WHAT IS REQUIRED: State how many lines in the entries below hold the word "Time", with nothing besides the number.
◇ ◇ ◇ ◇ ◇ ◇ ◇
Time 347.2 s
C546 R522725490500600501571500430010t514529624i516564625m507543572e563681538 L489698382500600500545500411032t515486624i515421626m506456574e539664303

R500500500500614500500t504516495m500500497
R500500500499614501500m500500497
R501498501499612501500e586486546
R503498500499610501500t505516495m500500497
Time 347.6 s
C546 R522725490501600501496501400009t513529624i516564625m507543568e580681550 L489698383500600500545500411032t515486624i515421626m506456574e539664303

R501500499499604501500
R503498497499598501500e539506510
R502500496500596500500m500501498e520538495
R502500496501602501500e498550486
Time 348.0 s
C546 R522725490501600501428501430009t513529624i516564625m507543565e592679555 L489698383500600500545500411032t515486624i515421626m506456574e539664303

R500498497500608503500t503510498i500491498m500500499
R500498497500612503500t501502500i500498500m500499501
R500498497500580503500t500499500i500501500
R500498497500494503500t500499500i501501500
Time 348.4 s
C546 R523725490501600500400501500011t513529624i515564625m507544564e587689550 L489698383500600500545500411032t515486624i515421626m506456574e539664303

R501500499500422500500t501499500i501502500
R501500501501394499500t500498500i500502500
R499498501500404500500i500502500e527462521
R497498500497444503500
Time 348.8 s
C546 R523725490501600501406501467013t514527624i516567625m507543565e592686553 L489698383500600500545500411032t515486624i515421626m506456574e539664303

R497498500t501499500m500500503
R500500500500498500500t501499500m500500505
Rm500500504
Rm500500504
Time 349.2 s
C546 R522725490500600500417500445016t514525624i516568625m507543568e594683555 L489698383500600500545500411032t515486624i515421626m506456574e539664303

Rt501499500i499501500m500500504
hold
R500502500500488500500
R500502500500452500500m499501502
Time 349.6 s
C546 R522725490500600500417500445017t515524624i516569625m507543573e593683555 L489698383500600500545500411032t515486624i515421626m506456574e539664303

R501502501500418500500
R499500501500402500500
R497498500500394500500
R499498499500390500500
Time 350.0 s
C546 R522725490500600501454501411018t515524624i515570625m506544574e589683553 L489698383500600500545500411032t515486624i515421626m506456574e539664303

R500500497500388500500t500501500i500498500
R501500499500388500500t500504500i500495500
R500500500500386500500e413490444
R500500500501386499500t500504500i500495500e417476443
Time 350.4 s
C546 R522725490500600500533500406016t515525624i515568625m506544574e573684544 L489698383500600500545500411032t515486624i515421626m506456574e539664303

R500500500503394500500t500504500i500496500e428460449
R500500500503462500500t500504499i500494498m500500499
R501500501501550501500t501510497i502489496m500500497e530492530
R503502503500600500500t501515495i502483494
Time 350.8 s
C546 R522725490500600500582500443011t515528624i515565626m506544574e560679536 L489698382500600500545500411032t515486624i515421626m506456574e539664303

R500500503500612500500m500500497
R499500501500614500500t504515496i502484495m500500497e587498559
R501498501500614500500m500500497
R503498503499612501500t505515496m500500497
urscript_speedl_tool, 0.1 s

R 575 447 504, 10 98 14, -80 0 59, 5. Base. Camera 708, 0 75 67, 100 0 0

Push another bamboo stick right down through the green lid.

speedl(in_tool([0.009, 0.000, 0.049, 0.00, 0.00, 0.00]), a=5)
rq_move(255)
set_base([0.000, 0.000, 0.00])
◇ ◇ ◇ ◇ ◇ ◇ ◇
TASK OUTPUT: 10